Medical students learn of residencies at Match Day

March 22, 2010 | News, UToday
By Meghan Cunningham



Exclamations and tears of joy filled the Great Hall of Stranahan Theater last Thursday when fourth-year medical students discovered where they will train for their residencies.

Lydia Sahlani got a big hug from Erin Roesch after learning she will be heading to Columbus for her residency in emergency medicine at the Ohio State University College of Medicine. Roesch also will be at OSU for a residency in internal medicine.

Lydia Sahlani got a big hug from Erin Roesch after learning she will be heading to Columbus for her residency in emergency medicine at the Ohio State University College of Medicine. Roesch also will be at OSU for a residency in internal medicine.

The students had anxiously awaited the strike of noon on Match Day to open envelopes that would reveal the important information about where they will spend the next three to seven years of their lives.

“This is an important milestone, an important turning point in your life,” UT President Lloyd Jacobs told the soon-to-be-physicians. “There is no other turning point in your life, in my opinion, that is quite as important as this one.”

It was the day when Jessica Kingsberg learned she was headed for Kalamazoo, Mich., as one of the few women in the country in an orthopedic surgery residency program. She will be a resident at Michigan State University’s Kalamazoo Center for Medical Studies.

“Sports have always been important to me and what interested me with orthopedics was you get to give people their mobility back and give people their lives back,” Kingsberg said.

Stacey Hoffman is one of 14 students who will continue their training at The University of Toledo College of Medicine, where she will be a physical medicine and rehabilitation resident.

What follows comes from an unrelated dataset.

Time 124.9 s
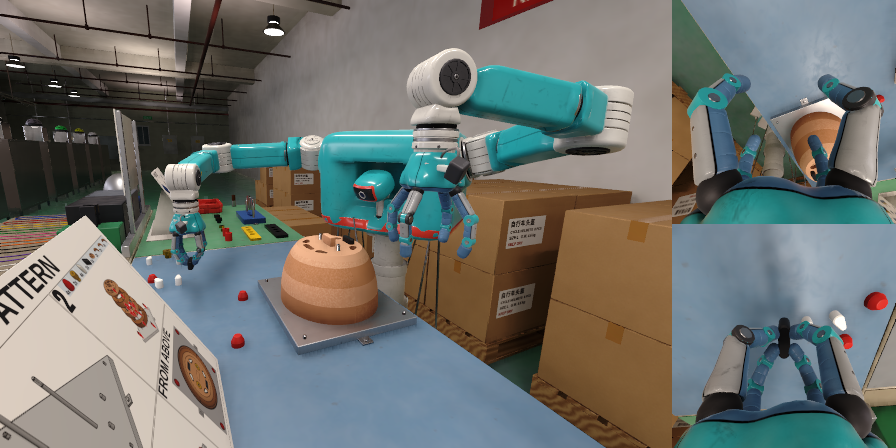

“I love this program and the physicians who teach in the program. This was my first choice,” Hoffman said. “It was hugely exciting and a big relief to open my letter and find out I was staying.”

Ohio remains the most popular place for UT students with 53, or 39 percent, staying in the Buckeye State, and 20 of those will remain in northwest Ohio.

UT medical students also matched with programs in 24 other states, with Michigan getting the second highest number with 19, followed by California, Kentucky and New York, each with six.

Competitive and prestigious institutions such as Harvard, Johns Hopkins and the Mayo Clinic continue to train UT graduates in their programs.

“This is not only a good match, but this is one of the best, if not the best, The University of Toledo College of Medicine has ever had,” Dr. Jeffrey P. Gold, UT Health Science Campus provost, executive vice president for health affairs and dean of the College of Medicine, said at the ceremony. “We are very proud of our students as they spread across the country to continue their education.”

Of the 137 graduating seniors who matched, 53, or 38.7 percent, were in primary care fields, and 84, or 61.3 percent, are entering other specialties.

The college had the highest number in history match with the specialties of anesthesiology, orthopedic surgery, pediatrics and psychiatry.